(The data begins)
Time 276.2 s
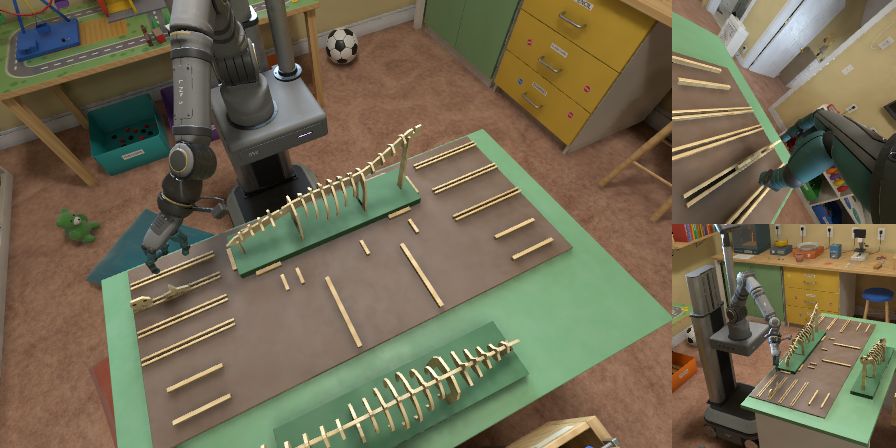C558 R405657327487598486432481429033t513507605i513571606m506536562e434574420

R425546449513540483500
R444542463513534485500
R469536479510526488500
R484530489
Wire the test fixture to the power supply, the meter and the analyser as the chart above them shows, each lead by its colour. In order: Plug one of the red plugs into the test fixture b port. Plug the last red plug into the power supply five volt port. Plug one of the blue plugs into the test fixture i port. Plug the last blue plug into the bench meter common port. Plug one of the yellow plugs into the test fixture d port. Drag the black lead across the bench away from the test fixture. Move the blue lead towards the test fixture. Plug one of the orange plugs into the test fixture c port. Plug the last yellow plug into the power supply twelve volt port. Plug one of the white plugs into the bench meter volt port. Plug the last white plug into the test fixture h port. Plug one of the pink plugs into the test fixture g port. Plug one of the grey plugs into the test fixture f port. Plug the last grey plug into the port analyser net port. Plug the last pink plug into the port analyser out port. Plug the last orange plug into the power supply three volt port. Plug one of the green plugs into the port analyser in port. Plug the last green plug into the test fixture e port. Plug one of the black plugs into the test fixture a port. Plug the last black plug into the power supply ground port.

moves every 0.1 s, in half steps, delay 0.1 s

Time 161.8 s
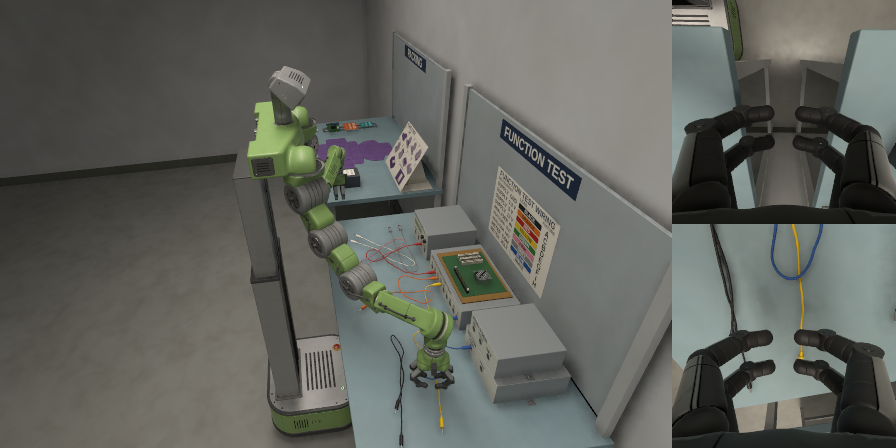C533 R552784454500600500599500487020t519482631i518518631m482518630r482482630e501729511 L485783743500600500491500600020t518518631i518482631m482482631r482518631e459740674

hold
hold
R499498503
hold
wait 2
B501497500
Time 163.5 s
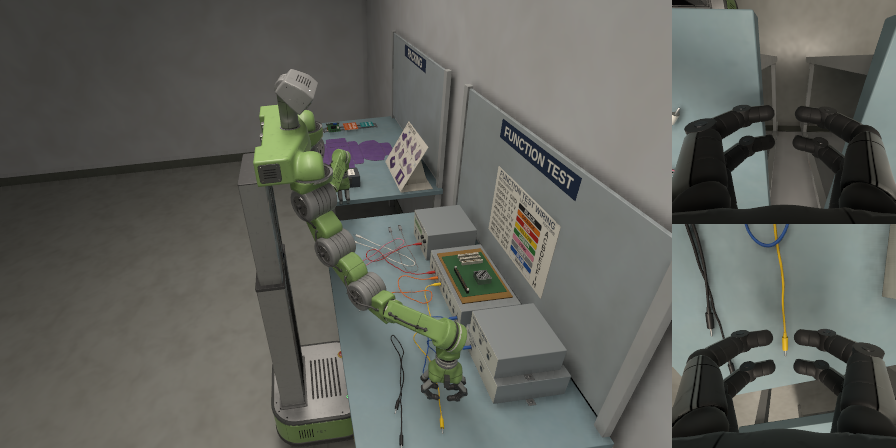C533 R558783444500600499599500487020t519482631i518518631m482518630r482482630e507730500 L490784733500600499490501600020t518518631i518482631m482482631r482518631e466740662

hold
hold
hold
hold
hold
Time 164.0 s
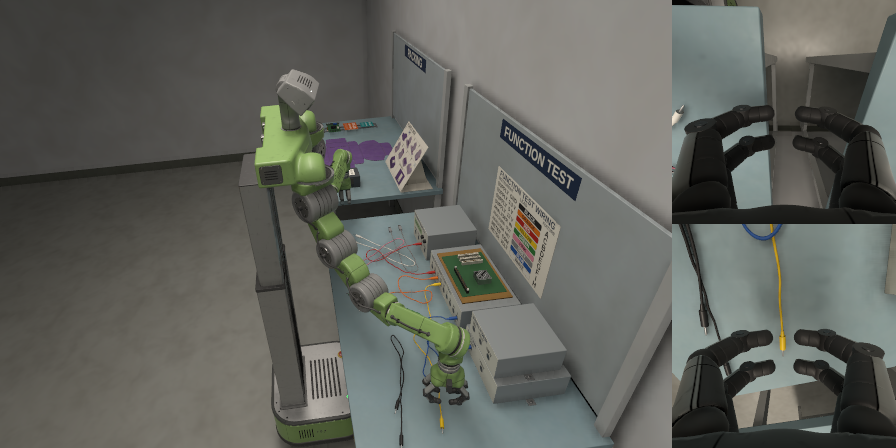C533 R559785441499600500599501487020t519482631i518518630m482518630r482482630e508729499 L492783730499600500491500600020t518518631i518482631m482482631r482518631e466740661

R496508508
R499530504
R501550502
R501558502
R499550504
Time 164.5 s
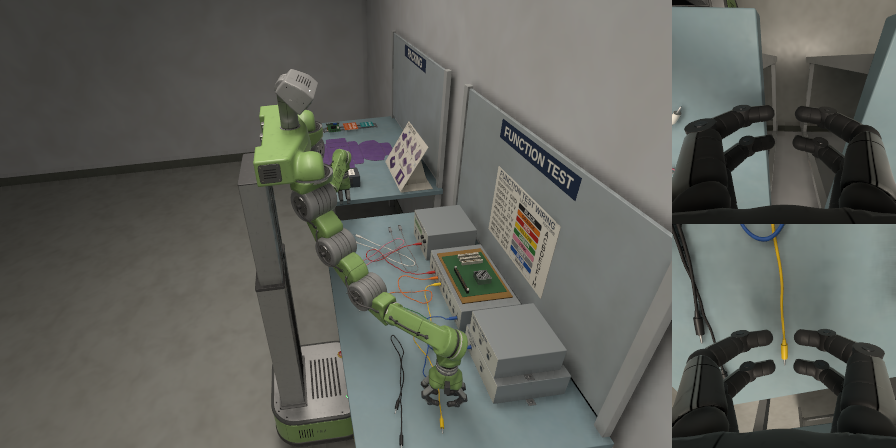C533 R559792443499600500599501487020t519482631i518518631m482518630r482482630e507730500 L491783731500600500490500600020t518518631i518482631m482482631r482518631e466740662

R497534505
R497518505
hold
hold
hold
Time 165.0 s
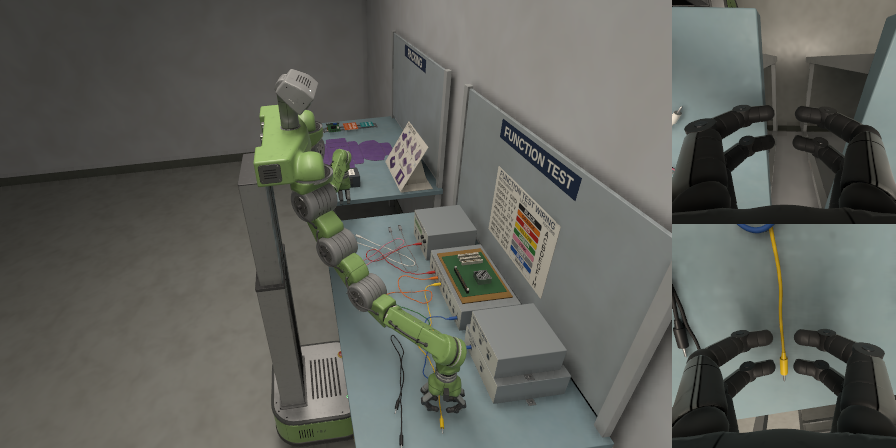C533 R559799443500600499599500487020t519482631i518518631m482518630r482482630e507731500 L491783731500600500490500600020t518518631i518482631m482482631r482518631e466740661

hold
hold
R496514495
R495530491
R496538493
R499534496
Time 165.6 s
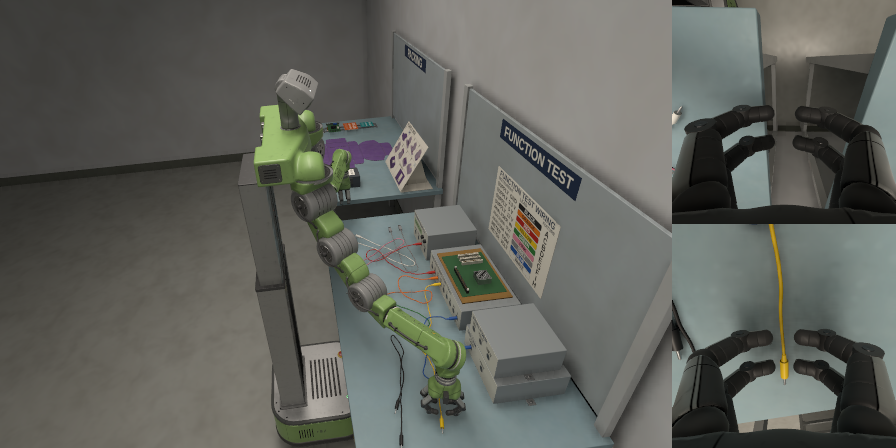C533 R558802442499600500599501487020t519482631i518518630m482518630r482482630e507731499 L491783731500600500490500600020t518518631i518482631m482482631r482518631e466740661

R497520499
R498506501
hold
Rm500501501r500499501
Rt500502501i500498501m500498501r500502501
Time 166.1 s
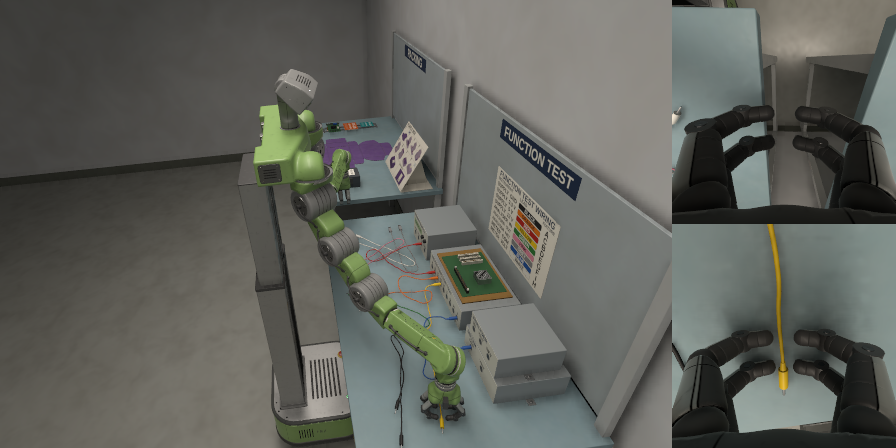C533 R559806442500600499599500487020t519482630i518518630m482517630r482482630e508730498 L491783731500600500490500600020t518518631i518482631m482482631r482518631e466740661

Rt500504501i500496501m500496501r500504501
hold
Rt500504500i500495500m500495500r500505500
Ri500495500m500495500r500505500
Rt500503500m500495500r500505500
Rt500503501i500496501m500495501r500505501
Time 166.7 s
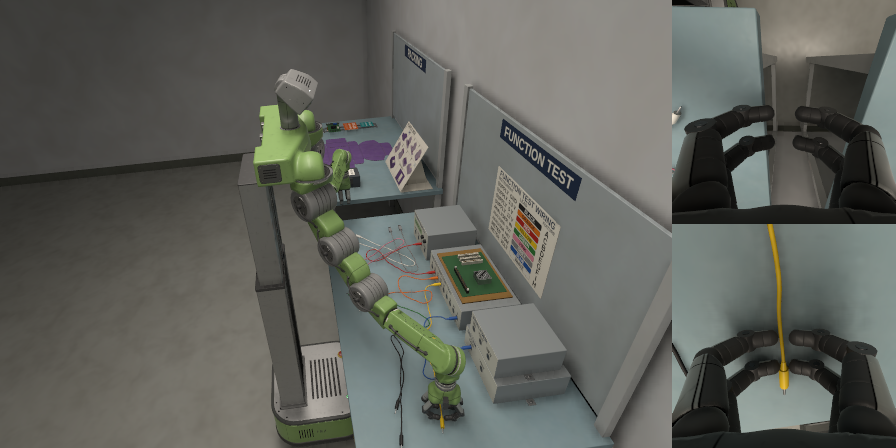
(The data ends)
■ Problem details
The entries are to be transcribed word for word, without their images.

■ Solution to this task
Time 276.2 s
C558 R405657327487598486432481429033t513507605i513571606m506536562e434574420

R425546449513540483500
R444542463513534485500
R469536479510526488500
R484530489
Wire the test fixture to the power supply, the meter and the analyser as the chart above them shows, each lead by its colour. In order: Plug one of the red plugs into the test fixture b port. Plug the last red plug into the power supply five volt port. Plug one of the blue plugs into the test fixture i port. Plug the last blue plug into the bench meter common port. Plug one of the yellow plugs into the test fixture d port. Drag the black lead across the bench away from the test fixture. Move the blue lead towards the test fixture. Plug one of the orange plugs into the test fixture c port. Plug the last yellow plug into the power supply twelve volt port. Plug one of the white plugs into the bench meter volt port. Plug the last white plug into the test fixture h port. Plug one of the pink plugs into the test fixture g port. Plug one of the grey plugs into the test fixture f port. Plug the last grey plug into the port analyser net port. Plug the last pink plug into the port analyser out port. Plug the last orange plug into the power supply three volt port. Plug one of the green plugs into the port analyser in port. Plug the last green plug into the test fixture e port. Plug one of the black plugs into the test fixture a port. Plug the last black plug into the power supply ground port.

moves every 0.1 s, in half steps, delay 0.1 s

Time 161.8 s
C533 R552784454500600500599500487020t519482631i518518631m482518630r482482630e501729511 L485783743500600500491500600020t518518631i518482631m482482631r482518631e459740674

hold
hold
R499498503
hold
wait 2
B501497500
Time 163.5 s
C533 R558783444500600499599500487020t519482631i518518631m482518630r482482630e507730500 L490784733500600499490501600020t518518631i518482631m482482631r482518631e466740662

hold
hold
hold
hold
hold
Time 164.0 s
C533 R559785441499600500599501487020t519482631i518518630m482518630r482482630e508729499 L492783730499600500491500600020t518518631i518482631m482482631r482518631e466740661

R496508508
R499530504
R501550502
R501558502
R499550504
Time 164.5 s
C533 R559792443499600500599501487020t519482631i518518631m482518630r482482630e507730500 L491783731500600500490500600020t518518631i518482631m482482631r482518631e466740662

R497534505
R497518505
hold
hold
hold
Time 165.0 s
C533 R559799443500600499599500487020t519482631i518518631m482518630r482482630e507731500 L491783731500600500490500600020t518518631i518482631m482482631r482518631e466740661

hold
hold
R496514495
R495530491
R496538493
R499534496
Time 165.6 s
C533 R558802442499600500599501487020t519482631i518518630m482518630r482482630e507731499 L491783731500600500490500600020t518518631i518482631m482482631r482518631e466740661

R497520499
R498506501
hold
Rm500501501r500499501
Rt500502501i500498501m500498501r500502501
Time 166.1 s
C533 R559806442500600499599500487020t519482630i518518630m482517630r482482630e508730498 L491783731500600500490500600020t518518631i518482631m482482631r482518631e466740661

Rt500504501i500496501m500496501r500504501
hold
Rt500504500i500495500m500495500r500505500
Ri500495500m500495500r500505500
Rt500503500m500495500r500505500
Rt500503501i500496501m500495501r500505501
Time 166.7 s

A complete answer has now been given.